God knows that Brooks can do comedy, and even Douglas has demonstrated a flair for the funny stuff on occasion (most notably in his three pairings with Kathleen Turner). But neither man has much of a fighting chance when confronted with the lame comic bits that screenwriters Nat Mauldin and Ed Solomon cruelly foist upon them. Still, they fare better than the poor schmucks filling out the supporting ranks. David Suchet, whose respectable reputation has always exceeded his actual accomplishments, is a swishy embarrassment as a homosexual arms dealer who spends an exorbitant amount of screen time trying to get Brooks out of his pants so he can admire his "fat cobra" (their words, not mine). Suchet is obviously meant to be this movie's scene stealer extraordinaire, but he's no match for the original's Richard Libertini, who was a hoot as an eccentric Latin American dictator. As the bride and groom, Lindsay Sloane and Ryan Reynolds (who could pass himself off as Jason Lee's younger brother) are so lifeless, they barely register as living organisms. And Candice Bergen's shrill late-inning appearance as Douglas' ex-wife serves as a potent reminder that in her pre-Murphy Brown days, she was considered a rotten actress, so much so that in the book The Golden Turkey Awards, she was one of the four nominees for the title "The Worst Actress of All Time" (for failed movie stars like Bergen and Cybill Shepherd, prime time television truly is the great equalizer). Only Robin Tunney, as Douglas' sharp-witted partner, strives to make something of her role, yet even she's left for dead after Mauldin and Solomon make her the victim of an unfortunate (and nonsensical) plot twist.

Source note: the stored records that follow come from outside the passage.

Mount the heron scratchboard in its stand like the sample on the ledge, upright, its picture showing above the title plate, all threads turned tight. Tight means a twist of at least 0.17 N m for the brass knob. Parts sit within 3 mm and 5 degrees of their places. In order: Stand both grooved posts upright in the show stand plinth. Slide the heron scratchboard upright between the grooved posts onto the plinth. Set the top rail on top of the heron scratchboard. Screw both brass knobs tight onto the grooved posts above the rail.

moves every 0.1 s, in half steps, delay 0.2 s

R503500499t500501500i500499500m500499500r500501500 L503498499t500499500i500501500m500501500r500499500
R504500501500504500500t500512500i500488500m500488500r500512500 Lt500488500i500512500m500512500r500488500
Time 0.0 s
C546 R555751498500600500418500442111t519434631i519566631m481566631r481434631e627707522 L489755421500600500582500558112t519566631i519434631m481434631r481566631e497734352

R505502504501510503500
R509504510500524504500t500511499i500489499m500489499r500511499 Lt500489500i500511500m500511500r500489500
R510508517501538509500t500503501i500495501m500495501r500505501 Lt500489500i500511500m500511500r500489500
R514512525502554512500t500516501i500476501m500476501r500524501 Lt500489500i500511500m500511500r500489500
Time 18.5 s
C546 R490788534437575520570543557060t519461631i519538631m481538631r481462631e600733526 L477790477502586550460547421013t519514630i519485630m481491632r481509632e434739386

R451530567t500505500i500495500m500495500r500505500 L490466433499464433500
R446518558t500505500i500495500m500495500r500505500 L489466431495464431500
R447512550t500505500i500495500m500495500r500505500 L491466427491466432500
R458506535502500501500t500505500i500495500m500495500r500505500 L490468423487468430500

Because most modern moviegoers presumably won't be familiar with the '79 model of The In-Laws, the studio is probably hoping that audiences will turn up expecting something along the lines of Father of the Bride (the Steve Martin version) or Meet the Parents, two hit comedies about family affairs. But a joyous wedding celebration isn't what comes to mind while sitting through this morose mess. On the contrary, funeral services begin this Friday at a multiplex near you.